General CSS and styling questions with Form Layout and AutoResponsiveness

Hi everyone,

I’m working with Vaadin 24.8 and trying to make use of the new auto-responsiveness features. I’m fairly new to CSS and theming in general, so I might be missing something obvious—any help or pointers would be much appreciated!


1. How can I control --vaadin-form-layout-column-spacing?

I tried overriding the column spacing like this:

:host {
–vaadin-form-layout-column-spacing: var(–lumo-space-m);
–vaadin-form-layout-row-spacing: 0;
}

But it doesn’t seem to make any difference. I expected the spacing between columns to decrease, but nothing changed. Is there something I’m misunderstanding about how or where to apply this custom property?


2. How do I control the height of an input inside a vaadin form layout?

The form layout is autoResponsive.
Inputs seem to have a height that’s determined by some built-in variable or internal logic. I haven’t been able to figure out what exactly is controlling it or how to override it. Is there a standard way to adjust the input height when they’re used inside a form layout?


3. Inputs without labels are vertically misaligned in a grid

I have some input fields inside a grid that don’t have labels, and they appear vertically misaligned compared to other inputs with labels. I tried using align-self, but it doesn’t seem to work—possibly because the inputs default to height: 100%? Is there a best practice for fixing this kind of alignment issue? Tried refering to


4. Nested grids and form layouts (legacy-like structure)

I’m working on a legacy use case where grids can contain other grids or nested layouts. When I try to recreate this structure in Vaadin 24.8 using vaadin-form-layout with auto-responsiveness, the layout behaves unpredictably or breaks entirely. Is this kind of structure supported at all? If not, are there any recommended workarounds or patterns for nesting layouts like this in a responsive way?
What I observe is that I may have a container with colspan 2 which represents 2 cells in the grid, but each cell contains a container which has colspan 2, 3, it does not matter, and the grids overlap when put in the “parent” with colspan 2.

  1. Spacing:
    There’s a typo in your property names: they’re prefixed with two dashes, not one.
    Also, I’m not sure where you’re putting that css.
    Ideally, in V24, you would be using normal CSS, not shadow DOM css which you have there (with the :host selector), so you’d place the css in your theme’s styles.css or some other normal stylesheet, like this:
vaadin-form-layout {
    --vaadin-form-layout-column-spacing: 100px;
    --vaadin-form-layout-row-spacing: 100px;
}
  1. The FormLayout doesn’t have anything to do with the height of input fields. Each field component has its own default height. TextFields and others that look similar can be customized by setting a value to --vaadin-input-field-height, e.g.
vaadin-text-field {
  --vaadin-input-field-height: 50px;
}
  1. To make sure input fields are vertically aligned correctly outside of a FormLayout, use align-items: baseline.

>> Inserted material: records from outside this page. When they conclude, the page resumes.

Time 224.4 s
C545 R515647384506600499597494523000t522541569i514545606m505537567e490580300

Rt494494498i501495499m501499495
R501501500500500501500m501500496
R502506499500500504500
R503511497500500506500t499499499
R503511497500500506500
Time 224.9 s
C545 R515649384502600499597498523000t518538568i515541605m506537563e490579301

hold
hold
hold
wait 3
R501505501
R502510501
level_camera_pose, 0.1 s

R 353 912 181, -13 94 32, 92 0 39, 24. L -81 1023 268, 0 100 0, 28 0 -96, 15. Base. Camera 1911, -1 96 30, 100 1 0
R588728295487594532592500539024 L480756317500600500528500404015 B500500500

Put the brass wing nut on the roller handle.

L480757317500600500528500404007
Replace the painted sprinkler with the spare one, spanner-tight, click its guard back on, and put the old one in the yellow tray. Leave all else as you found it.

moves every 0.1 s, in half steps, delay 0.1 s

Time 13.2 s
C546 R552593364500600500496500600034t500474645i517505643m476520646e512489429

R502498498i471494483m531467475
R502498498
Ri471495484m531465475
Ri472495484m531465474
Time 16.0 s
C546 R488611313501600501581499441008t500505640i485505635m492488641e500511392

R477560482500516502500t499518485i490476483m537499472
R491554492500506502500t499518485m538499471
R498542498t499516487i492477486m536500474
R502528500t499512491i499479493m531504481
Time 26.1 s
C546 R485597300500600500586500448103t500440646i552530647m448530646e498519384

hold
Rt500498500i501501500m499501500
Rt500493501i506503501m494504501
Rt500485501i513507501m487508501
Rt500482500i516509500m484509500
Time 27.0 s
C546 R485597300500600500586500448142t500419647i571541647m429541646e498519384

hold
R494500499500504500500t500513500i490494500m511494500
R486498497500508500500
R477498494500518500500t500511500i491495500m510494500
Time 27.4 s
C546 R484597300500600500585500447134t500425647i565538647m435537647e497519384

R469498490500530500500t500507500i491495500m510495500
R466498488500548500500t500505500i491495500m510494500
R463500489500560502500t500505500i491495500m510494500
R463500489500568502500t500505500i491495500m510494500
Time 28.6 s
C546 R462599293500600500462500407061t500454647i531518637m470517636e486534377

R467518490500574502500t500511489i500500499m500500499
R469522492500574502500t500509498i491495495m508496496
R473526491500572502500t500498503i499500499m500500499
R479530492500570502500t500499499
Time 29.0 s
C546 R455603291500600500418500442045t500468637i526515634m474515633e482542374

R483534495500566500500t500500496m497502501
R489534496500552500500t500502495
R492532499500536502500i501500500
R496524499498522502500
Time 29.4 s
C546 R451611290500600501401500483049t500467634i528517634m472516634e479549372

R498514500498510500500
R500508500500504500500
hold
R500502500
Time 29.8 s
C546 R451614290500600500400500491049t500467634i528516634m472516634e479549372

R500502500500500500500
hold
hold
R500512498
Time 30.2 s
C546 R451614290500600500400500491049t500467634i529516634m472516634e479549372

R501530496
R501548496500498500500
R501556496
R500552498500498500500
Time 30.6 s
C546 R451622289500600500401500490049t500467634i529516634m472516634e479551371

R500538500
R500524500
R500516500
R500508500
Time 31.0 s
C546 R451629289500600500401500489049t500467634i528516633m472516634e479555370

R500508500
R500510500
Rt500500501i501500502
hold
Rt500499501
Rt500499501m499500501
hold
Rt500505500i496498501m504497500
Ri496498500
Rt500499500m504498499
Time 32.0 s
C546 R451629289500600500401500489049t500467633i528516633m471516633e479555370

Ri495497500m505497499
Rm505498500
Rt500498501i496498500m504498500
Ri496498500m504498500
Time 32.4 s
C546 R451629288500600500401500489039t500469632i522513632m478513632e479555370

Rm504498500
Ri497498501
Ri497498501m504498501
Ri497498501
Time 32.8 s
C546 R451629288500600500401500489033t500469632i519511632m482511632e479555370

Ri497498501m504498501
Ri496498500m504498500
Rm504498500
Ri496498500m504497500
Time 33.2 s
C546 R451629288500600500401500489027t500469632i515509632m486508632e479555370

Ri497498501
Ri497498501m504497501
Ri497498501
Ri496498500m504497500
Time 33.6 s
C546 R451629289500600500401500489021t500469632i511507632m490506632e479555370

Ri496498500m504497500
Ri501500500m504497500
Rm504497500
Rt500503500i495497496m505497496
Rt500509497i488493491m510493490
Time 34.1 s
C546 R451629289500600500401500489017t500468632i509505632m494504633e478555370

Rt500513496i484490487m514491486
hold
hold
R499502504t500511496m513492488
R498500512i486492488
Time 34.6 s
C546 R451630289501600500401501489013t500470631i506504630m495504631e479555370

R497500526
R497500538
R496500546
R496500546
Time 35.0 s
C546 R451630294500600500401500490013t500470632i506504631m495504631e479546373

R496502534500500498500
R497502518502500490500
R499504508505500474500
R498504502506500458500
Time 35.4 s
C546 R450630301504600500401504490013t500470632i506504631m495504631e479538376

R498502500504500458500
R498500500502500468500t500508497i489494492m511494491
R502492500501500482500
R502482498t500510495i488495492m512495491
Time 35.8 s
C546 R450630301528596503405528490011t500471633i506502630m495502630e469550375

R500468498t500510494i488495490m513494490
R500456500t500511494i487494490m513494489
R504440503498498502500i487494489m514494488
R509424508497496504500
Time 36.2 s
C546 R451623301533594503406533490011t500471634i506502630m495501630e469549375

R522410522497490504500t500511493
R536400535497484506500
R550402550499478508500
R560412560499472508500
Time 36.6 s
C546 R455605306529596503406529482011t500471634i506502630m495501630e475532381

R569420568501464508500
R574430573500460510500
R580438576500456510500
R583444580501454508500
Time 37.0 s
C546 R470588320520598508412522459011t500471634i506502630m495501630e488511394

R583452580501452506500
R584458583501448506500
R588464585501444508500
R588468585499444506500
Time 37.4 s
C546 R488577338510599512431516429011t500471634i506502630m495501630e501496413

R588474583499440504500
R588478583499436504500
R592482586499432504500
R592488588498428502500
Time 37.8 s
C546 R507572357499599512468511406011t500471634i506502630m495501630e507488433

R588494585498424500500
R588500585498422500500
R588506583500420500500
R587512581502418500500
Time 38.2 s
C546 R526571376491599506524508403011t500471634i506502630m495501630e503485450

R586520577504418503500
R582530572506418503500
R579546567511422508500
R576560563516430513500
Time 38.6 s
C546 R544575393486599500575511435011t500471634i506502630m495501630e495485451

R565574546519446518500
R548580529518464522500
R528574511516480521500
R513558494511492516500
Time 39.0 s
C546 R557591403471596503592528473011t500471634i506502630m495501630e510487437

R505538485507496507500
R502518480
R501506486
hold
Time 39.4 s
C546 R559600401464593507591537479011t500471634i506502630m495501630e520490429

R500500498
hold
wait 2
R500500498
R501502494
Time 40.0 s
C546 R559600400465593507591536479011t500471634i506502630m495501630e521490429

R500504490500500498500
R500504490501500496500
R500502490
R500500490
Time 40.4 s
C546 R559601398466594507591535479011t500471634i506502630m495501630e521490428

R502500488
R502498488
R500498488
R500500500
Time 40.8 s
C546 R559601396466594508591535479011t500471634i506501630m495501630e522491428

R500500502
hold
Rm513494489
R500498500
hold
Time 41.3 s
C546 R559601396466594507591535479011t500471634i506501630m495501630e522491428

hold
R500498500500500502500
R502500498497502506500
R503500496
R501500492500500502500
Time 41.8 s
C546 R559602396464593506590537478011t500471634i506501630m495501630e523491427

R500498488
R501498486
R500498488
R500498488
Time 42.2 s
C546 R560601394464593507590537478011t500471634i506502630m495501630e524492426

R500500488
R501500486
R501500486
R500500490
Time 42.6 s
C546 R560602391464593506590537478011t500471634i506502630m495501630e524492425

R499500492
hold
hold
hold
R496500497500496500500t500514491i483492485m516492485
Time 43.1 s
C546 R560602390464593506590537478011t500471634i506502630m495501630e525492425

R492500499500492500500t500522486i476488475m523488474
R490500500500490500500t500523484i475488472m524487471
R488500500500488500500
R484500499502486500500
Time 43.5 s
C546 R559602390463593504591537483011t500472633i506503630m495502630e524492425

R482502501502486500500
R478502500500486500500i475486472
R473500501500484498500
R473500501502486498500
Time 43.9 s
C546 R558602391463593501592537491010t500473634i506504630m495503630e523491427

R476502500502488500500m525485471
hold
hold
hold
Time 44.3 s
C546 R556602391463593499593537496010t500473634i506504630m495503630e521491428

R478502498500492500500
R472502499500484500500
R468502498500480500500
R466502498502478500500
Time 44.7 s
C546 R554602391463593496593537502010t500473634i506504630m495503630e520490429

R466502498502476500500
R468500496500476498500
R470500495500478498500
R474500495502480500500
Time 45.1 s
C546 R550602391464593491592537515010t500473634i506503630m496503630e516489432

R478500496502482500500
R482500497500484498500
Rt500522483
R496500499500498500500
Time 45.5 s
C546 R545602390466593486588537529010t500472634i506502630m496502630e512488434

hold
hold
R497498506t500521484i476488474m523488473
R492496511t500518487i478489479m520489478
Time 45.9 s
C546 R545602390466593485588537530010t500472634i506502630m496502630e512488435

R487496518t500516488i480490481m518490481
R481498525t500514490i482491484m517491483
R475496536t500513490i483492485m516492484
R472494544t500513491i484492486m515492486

  2. I think we’ll need a picture to understand this one.

  1. Solved. I am not sure what is the difference between “normal” CSS and shadow DOM CSS, so this is probably a good opportunity to read about it.

  2. Ok. Thanks for the info! The difference was coming from my CSS

  3. I gave the wrong explanation of the issue, and thus, the answer did not help, but eventually I think I found a solution for my problem. I was setting align-self in the wrong place, but thanks for your time.

  4. I understand that the description was confusing, I want to experiment a bit more and will provide screenshots if stuck.

There’s a page about Shadow DOM styling in the Vaadin Styling docs section: How to style Shadow DOM elements in Vaadin applications.

The TL;DR is:

Vaadin components use shadow DOM to isolate their internal elements from the surrounding page. This prevents anything else on the page, such as JS or CSS, from messing with the component’s implementation as elements in the component’s shadow DOM are inaccessible to external CSS and JS.

This means that, to style those elements, some mechanism is needed to access them with css from the outside.

Pre-V24, css would be applied to components by placing it in themes/your-theme/components/vaadin-component-name.css, from where it would be injected into the internal shadow DOM of the component (which you cannot style from the “outside”).

(Stylesheets in the components folder, named after the component in question, are automatically injected into its shadow DOM, whereas stylesheets elsewhere in your theme folder are just loaded into your normal “light DOM”.)

In V24 onwards, the recommended approach has been to place your css in a normal stylesheet like styles.css, and use selectors like ::part() to access elements inside the component’s shadow DOM that would otherwise be inaccessible to normal css.

All of the selector references you’ll find on the Styling tabs of component docs pages are for light DOM CSS, so they won’t work inside shadow DOM.

Older apps that were made for pre-V24 styling typically use the Shadow DOM approach, and can continue doing so as it’s still supported (for now), but we recommend that they’re eventually refactored to normal css for future-proofing.